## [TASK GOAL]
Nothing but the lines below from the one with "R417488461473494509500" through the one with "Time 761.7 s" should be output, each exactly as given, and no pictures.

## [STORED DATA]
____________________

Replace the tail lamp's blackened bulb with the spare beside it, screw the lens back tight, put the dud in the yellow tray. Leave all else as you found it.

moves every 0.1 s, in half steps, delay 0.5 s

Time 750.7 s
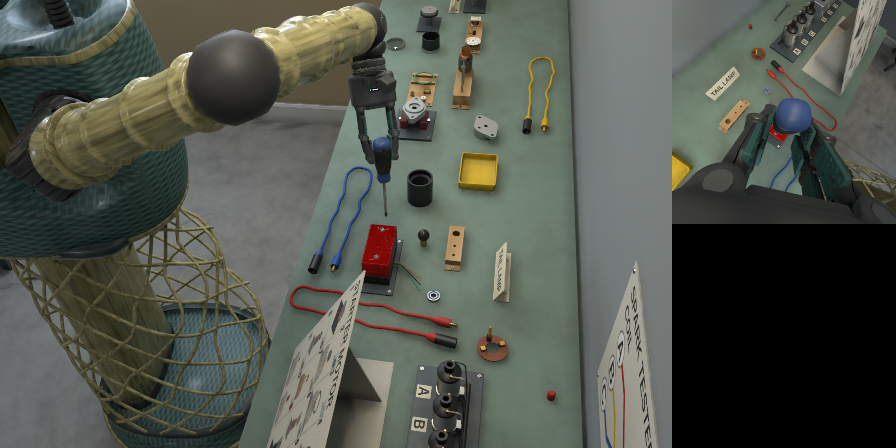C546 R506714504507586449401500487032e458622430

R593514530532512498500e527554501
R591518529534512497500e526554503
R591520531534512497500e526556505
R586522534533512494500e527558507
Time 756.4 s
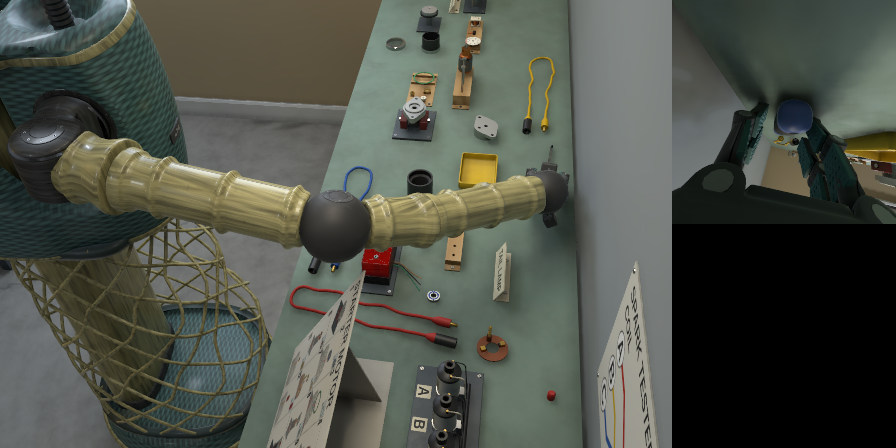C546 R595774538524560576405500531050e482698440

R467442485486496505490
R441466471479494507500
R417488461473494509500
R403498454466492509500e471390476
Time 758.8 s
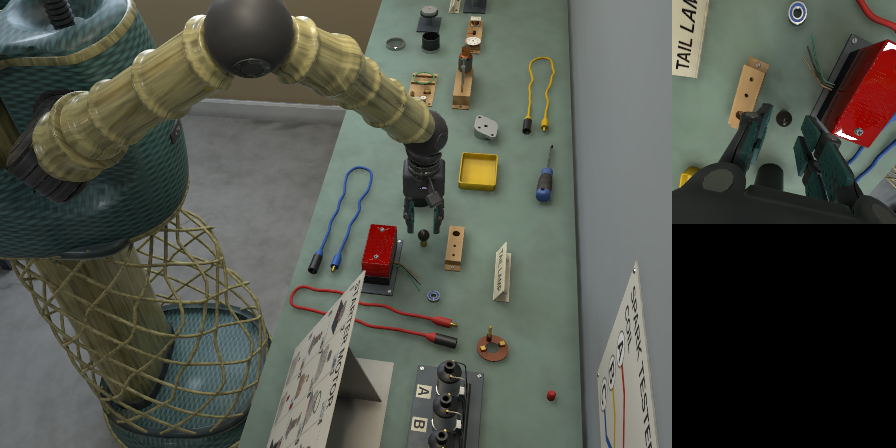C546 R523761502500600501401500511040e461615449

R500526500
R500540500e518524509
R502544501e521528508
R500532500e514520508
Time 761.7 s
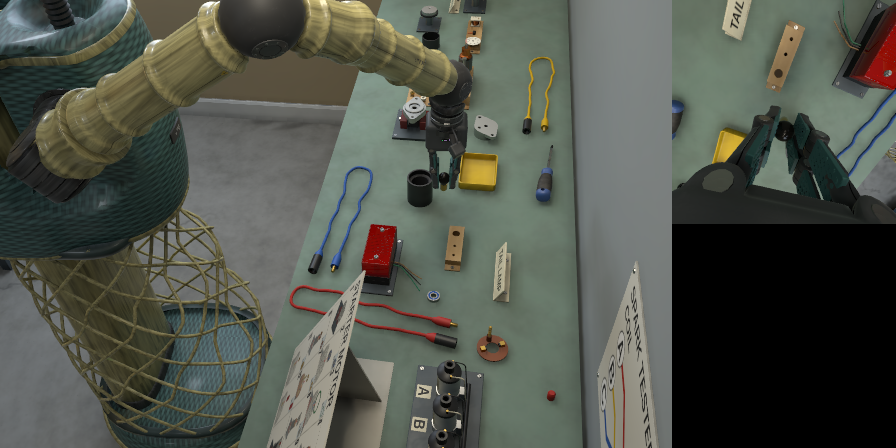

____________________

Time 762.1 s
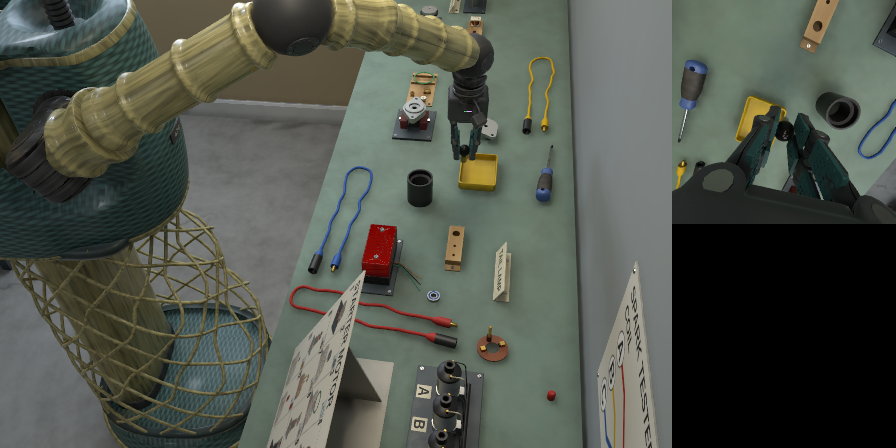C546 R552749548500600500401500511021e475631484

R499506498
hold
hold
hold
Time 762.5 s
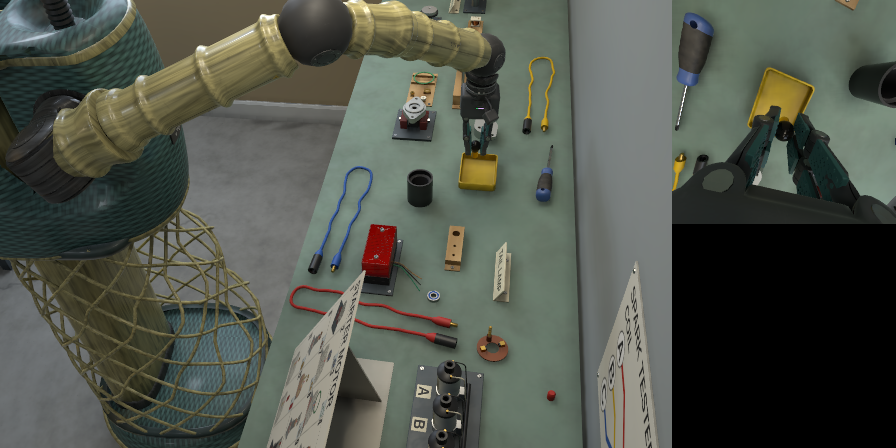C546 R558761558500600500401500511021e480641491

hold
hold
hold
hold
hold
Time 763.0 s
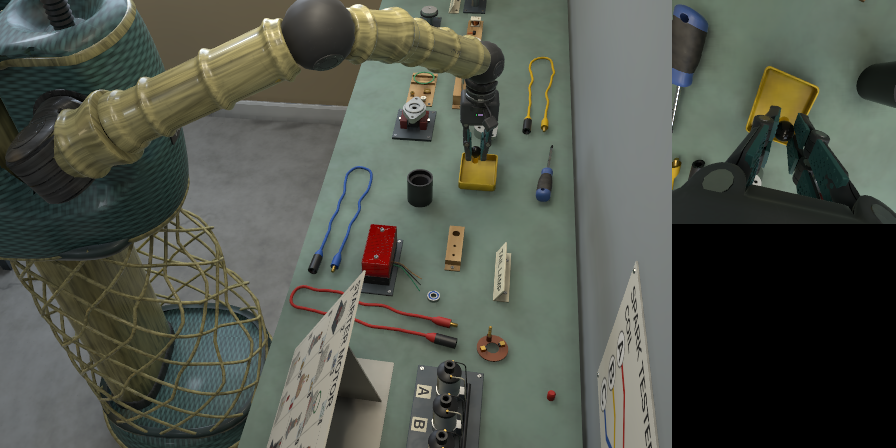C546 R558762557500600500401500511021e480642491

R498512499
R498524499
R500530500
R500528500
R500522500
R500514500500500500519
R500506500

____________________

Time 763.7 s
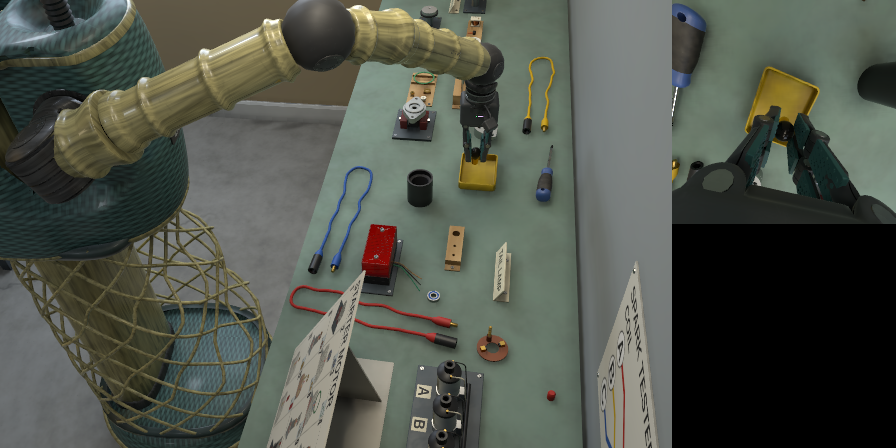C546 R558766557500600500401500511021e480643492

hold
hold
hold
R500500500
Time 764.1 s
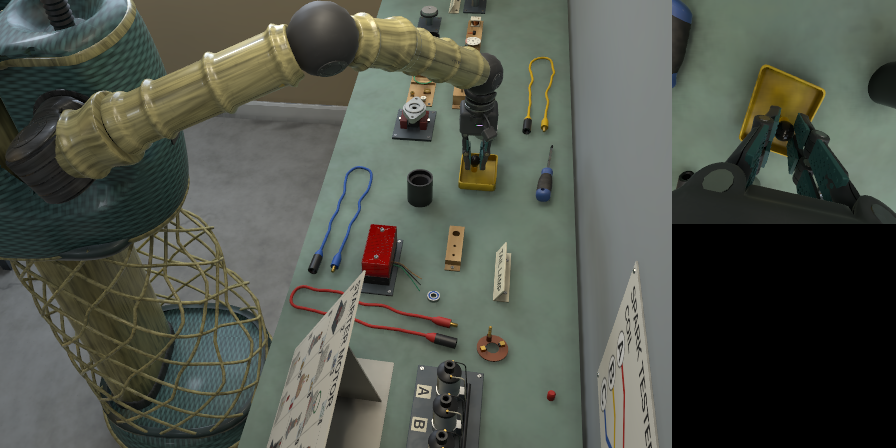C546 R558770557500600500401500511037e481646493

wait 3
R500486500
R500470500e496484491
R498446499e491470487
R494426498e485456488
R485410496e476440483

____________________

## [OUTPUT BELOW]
R417488461473494509500
R403498454466492509500e471390476
Time 758.8 s
C546 R523761502500600501401500511040e461615449

R500526500
R500540500e518524509
R502544501e521528508
R500532500e514520508
Time 761.7 s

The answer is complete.